This paper studies an attacker against a cyber-physical system (CPS) whose goal is to move the state of a CPS to a target state while ensuring that his or her probability of being detected does not exceed a given bound. The attacker’s probability of being detected is related to the nonnegative bias induced by his or her attack on the CPS’s detection statistic. We formulate a linear quadratic cost function that captures the attacker’s control goal and establish constraints on the induced bias that reflect the attacker’s detection-avoidance objectives. When the attacker is constrained to be detected at the false-alarm rate of the detector, we show that the optimal attack strategy reduces to a linear feedback of the attacker’s state estimate. In the case that the attacker’s bias is upper bounded by a positive constant, we provide two algorithms – an optimal algorithm and a sub-optimal, less computationally intensive algorithm – to find suitable attack sequences. Finally, we illustrate our attack strategies in numerical examples based on a remotely-controlled helicopter under attack.

## I Introduction

Security vulnerabilities in cyber-physical systems (CPS), systems that interface sensing, communication, and control with an underlying physical process, allow for sophisticated cyber attacks that cause catastrophic physical harm. In the past, events such as StuxNet [1] and the Maroochy Sewage Control Incident [2] have demonstrated the vulnerability of industrial processes. More recently, cyber-physical attacks have targeted automobiles [3], military vehicles [4], and commercial drones [5]. These examples show that CPS remain susceptible to cyber-attacks, and, in response, there have been significant efforts to improve the security of CPS.

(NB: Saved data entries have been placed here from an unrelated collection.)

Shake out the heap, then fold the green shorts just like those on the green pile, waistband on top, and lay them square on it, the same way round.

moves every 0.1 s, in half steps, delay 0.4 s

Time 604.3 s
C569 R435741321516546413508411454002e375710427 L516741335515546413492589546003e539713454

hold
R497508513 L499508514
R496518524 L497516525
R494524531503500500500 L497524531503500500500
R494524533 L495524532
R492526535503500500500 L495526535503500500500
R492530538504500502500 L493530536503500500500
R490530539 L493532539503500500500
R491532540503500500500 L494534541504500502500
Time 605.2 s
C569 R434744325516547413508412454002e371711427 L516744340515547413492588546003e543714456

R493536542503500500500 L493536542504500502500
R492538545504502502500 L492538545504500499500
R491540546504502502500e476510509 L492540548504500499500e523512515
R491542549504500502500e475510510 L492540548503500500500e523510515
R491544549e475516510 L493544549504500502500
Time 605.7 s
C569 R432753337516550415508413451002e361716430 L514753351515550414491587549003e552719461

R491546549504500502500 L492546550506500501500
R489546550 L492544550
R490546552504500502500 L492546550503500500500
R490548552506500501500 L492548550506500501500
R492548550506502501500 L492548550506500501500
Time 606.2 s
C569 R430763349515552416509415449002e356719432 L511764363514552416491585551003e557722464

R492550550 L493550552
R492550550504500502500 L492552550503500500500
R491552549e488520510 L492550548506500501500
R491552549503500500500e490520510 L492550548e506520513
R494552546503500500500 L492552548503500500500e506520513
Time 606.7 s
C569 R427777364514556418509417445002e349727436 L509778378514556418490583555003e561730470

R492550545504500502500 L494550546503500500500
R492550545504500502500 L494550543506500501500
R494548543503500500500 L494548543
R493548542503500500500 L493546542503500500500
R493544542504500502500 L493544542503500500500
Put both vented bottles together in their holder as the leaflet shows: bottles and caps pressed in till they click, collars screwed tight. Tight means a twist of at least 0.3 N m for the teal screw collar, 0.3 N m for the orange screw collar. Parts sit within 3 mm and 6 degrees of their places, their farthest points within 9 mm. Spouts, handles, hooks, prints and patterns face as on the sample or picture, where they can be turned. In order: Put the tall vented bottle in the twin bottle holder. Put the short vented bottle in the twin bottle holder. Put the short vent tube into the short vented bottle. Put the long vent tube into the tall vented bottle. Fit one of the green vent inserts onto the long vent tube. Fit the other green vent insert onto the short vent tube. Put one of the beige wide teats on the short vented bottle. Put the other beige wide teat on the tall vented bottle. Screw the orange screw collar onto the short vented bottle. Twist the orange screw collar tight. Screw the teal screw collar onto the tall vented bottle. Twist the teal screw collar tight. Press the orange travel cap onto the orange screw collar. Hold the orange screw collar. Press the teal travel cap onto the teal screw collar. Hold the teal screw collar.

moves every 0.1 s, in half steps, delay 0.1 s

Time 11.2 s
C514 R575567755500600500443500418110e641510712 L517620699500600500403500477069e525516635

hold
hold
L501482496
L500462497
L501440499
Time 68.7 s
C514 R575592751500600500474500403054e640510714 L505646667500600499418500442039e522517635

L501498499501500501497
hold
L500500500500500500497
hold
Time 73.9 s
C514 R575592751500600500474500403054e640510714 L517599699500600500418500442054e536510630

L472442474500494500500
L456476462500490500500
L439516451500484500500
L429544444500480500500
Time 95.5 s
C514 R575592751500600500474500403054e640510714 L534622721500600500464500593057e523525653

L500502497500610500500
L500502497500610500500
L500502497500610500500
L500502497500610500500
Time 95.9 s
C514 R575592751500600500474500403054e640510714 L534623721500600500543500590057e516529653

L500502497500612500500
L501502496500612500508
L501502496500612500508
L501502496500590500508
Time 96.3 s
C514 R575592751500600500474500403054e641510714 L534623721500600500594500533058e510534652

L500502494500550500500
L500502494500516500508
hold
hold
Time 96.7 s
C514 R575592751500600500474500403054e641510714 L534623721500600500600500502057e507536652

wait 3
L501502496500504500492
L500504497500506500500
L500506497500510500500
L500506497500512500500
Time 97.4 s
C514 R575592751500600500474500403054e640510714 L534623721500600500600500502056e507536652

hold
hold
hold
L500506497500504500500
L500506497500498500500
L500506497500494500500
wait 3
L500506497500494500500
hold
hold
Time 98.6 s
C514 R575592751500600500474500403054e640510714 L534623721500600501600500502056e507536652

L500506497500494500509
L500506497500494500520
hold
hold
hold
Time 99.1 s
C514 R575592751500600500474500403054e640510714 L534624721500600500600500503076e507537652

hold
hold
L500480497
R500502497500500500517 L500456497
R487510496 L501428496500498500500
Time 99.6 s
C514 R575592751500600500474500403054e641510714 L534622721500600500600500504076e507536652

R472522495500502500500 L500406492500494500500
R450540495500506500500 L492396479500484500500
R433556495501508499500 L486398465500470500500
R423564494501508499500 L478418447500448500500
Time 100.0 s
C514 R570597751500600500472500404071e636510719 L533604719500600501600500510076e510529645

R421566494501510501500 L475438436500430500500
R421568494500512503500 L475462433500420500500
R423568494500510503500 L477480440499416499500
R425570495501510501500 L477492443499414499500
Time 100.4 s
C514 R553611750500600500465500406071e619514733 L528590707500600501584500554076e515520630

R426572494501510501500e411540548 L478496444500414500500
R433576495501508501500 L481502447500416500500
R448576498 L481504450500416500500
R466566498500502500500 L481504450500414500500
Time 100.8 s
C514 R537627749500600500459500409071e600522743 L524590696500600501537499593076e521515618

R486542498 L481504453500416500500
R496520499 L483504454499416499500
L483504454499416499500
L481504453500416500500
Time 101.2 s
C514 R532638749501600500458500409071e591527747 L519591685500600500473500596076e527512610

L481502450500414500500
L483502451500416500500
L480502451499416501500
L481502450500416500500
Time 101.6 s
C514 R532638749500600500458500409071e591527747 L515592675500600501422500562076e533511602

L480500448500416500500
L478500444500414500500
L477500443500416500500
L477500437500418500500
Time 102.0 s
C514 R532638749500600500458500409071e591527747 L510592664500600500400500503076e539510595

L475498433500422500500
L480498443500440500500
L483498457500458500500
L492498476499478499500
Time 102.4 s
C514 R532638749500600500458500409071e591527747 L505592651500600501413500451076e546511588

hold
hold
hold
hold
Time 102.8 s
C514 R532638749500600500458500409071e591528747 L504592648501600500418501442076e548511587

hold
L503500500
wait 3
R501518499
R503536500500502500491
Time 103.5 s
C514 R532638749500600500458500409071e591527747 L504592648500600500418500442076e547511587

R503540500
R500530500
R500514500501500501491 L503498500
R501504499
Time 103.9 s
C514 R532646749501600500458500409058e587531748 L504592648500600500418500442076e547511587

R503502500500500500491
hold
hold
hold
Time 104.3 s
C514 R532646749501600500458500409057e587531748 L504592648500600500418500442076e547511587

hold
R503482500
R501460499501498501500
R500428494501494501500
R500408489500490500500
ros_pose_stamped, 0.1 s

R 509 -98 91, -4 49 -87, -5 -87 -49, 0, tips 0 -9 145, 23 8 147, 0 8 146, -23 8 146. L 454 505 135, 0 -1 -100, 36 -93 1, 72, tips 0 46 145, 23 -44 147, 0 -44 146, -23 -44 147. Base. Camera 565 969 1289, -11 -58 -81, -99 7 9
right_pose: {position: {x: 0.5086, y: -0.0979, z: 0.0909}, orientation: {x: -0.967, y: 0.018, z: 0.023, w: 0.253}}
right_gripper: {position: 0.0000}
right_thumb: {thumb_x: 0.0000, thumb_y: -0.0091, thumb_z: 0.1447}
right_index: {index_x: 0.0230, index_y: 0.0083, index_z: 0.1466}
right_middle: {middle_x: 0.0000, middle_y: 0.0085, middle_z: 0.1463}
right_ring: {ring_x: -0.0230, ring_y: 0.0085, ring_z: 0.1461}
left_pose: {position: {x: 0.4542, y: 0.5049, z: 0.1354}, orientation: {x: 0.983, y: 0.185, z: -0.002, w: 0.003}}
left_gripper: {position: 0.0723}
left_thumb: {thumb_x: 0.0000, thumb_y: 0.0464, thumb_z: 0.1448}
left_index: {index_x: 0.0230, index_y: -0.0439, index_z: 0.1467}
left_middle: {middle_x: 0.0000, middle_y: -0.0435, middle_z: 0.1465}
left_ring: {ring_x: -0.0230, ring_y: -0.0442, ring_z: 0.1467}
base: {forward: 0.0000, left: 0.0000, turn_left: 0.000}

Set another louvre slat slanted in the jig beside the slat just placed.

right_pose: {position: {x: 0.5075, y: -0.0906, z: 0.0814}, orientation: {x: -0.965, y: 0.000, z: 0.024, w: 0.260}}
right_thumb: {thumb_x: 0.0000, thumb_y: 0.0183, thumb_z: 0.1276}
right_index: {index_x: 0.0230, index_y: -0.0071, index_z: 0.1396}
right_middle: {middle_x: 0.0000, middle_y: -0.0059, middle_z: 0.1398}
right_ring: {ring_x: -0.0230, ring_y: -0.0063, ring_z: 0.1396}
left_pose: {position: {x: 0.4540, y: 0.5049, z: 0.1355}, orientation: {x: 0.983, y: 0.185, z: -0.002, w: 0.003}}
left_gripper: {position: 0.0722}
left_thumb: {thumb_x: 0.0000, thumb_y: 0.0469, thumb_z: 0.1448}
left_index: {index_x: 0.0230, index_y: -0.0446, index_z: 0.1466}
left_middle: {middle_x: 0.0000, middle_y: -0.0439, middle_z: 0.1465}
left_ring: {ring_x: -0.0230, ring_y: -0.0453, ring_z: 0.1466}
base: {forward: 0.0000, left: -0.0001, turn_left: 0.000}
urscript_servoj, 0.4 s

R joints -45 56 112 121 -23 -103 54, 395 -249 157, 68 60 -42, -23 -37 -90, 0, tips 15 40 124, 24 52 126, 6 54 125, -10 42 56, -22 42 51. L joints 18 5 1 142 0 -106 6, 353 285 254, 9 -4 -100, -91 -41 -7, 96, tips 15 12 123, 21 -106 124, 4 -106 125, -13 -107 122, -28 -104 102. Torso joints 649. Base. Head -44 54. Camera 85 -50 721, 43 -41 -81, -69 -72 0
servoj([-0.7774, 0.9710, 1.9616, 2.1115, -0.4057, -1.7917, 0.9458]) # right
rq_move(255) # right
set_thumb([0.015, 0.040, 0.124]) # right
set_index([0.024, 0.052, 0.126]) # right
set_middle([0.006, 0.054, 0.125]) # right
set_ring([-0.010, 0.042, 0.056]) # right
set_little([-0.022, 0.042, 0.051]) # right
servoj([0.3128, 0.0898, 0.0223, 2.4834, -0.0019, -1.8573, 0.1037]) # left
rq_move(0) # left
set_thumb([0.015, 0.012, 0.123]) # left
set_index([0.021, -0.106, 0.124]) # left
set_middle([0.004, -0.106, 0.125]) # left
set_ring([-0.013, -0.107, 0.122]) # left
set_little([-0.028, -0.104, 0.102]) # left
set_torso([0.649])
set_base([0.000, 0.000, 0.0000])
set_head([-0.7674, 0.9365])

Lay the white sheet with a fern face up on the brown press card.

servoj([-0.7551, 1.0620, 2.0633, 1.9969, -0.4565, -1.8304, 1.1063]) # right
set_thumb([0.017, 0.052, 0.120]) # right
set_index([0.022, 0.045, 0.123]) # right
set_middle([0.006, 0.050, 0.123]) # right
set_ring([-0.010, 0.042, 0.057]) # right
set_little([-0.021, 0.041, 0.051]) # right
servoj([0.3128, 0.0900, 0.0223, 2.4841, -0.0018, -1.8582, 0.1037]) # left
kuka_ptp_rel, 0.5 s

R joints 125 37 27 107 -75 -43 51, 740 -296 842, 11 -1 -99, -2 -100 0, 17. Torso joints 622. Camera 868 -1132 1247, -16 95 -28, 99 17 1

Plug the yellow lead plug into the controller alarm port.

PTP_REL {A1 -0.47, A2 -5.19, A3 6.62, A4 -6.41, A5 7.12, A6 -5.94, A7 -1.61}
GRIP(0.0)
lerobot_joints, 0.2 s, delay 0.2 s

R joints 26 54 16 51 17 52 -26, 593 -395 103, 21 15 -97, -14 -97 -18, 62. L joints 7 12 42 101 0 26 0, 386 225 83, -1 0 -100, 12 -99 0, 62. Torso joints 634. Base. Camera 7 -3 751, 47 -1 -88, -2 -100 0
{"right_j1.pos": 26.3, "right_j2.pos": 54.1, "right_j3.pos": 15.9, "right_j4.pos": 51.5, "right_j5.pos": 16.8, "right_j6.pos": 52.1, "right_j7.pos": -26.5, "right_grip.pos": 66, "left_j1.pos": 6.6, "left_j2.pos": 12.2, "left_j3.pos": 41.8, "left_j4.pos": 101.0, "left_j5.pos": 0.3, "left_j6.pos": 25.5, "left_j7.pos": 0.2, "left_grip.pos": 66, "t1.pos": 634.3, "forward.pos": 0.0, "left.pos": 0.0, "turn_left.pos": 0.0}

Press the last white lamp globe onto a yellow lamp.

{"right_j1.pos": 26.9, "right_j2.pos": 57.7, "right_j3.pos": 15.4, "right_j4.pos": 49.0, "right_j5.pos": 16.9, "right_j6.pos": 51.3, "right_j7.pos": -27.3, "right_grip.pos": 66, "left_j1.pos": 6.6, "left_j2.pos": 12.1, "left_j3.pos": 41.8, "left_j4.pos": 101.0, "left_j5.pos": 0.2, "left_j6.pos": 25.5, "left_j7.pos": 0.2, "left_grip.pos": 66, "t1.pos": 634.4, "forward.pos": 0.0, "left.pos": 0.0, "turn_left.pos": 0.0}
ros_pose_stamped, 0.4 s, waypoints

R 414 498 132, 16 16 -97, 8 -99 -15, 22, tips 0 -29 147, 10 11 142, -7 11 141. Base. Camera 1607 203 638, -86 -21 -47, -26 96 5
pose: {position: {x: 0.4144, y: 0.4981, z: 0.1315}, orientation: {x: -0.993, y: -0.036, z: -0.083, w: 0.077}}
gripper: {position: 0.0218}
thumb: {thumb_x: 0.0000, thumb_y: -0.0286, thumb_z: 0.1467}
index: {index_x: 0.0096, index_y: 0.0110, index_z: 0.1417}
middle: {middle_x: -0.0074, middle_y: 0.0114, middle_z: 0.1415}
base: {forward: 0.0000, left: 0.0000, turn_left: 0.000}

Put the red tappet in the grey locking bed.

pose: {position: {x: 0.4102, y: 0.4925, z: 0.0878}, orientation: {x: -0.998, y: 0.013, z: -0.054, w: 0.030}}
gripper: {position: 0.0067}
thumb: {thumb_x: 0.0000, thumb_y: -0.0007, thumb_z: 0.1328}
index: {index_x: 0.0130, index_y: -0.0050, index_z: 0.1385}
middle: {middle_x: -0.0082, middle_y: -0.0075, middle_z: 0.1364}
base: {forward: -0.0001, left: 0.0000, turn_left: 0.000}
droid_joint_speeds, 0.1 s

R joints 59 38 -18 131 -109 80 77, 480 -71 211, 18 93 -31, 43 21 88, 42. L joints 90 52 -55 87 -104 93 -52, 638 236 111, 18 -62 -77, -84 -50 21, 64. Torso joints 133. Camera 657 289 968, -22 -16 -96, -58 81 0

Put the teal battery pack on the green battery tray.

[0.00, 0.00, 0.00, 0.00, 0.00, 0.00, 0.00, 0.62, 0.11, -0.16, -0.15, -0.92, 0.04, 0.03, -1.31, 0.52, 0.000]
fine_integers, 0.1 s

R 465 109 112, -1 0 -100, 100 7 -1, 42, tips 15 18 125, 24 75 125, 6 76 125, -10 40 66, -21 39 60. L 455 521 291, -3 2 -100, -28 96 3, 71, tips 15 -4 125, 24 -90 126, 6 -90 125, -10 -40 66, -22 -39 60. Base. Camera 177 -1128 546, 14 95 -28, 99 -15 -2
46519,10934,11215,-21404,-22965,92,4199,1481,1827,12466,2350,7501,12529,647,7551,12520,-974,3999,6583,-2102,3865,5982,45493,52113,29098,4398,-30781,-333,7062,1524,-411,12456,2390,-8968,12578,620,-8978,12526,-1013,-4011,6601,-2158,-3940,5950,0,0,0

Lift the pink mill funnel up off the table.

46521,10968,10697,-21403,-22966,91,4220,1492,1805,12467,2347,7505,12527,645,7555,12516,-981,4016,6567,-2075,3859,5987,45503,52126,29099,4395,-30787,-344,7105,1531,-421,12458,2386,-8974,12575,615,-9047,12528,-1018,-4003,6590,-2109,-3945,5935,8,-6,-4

Part of the effort in improving cyber-physical security has been devoted to categorizing different types of attacks and developing security countermeasures for each type [1, 6]. One particular type of attack is the integrity attack, in which an attacker manipulates the CPS’s sensor readings and alters its actuator control signals [6, 7]. Prior work has analyzed CPS security sensor attacks, determining the fundamental limits of attack detection [8] and developing methods to reconstruct sensor attacks [9, 10, 11]. Existing work has also studied the capabilities of an integrity attacker, relating the ability of the attacker to perform undetectable attacks to certain geometric control-theoretic properties of the CPS [12, 13, 14]. For systems affected by process and sensor noise, references [7] and [15] characterize the state estimation error caused by an attacker who tries to avoid detection.

In addition to analyzing the ability of an integrity attacker to cause damage and evade detection, prior work has also studied how an attacker should behave in order to achieve his or her objectives. Reference [16] considers a noisy CPS and designs an attack to optimally disrupt the system’s feedback controller, while avoiding detection. Instead of attackers who seek to cause general disruption and damage to a CPS, our previous work studies attackers with specific control objectives [17, 18]. In [18], we considered an attacker whose goal is move the CPS to a target state while evading detection, formulated a cost function that penalized the deviation from the target state and the magnitude of the detection statistic, and we determined the optimal attack for such a cost function reduced to a linear feedback of the attacker’s state estimate.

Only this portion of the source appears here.